An open science resource for establishing reliability and reproducibility in functional connectomics.
Zuo X-N., Anderson JS., Bellec P., Birn RM., Biswal BB., Blautzik J., Breitner JCS., Buckner RL., Calhoun VD., Castellanos FX., Chen A., Chen B., Chen J., Chen X., Colcombe SJ., Courtney W., Craddock RC., Di Martino A., Dong H-M., Fu X., Gong Q., Gorgolewski KJ., Han Y., He Y., He Y., Ho E., Holmes A., Hou X-H., Huckins J., Jiang T., Jiang Y., Kelley W., Kelly C., King M., LaConte SM., Lainhart JE., Lei X., Li H-J., Li K., Li K., Lin Q., Liu D., Liu J., Liu X., Liu Y., Lu G., Lu J., Luna B., Luo J., Lurie D., Mao Y., Margulies DS., Mayer AR., Meindl T., Meyerand ME., Nan W., Nielsen JA., O'Connor D., Paulsen D., Prabhakaran V., Qi Z., Qiu J., Shao C., Shehzad Z., Tang W., Villringer A., Wang H., Wang K., Wei D., Wei G-X., Weng X-C., Wu X., Xu T., Yang N., Yang Z., Zang Y-F., Zhang L., Zhang Q., Zhang Z., Zhang Z., Zhao K., Zhen Z., Zhou Y., Zhu X-T., Milham MP.

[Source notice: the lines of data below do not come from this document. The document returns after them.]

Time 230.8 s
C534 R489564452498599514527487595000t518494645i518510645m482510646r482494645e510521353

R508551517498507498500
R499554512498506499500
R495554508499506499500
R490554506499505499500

Efforts to identify meaningful functional imaging-based biomarkers are limited by the ability to reliably characterize inter-individual differences in human brain function. Although a growing number of connectomics-based measures are reported to have moderate to high test-retest reliability, the variability in data acquisition, experimental designs, and analytic methods precludes the ability to generalize results. The Consortium for Reliability and Reproducibility (CoRR) is working to address this challenge and establish test-retest reliability as a minimum standard for methods development in functional connectomics. Specifically, CoRR has aggregated 1,629 typical individuals' resting state fMRI (rfMRI) data (5,093 rfMRI scans) from 18 international sites, and is openly sharing them via the International Data-sharing Neuroimaging Initiative (INDI). To allow researchers to generate various estimates of reliability and reproducibility, a variety of data acquisition procedures and experimental designs are included. Similarly, to enable users to assess the impact of commonly encountered artifacts (for example, motion) on characterizations of inter-individual variation, datasets of varying quality are included.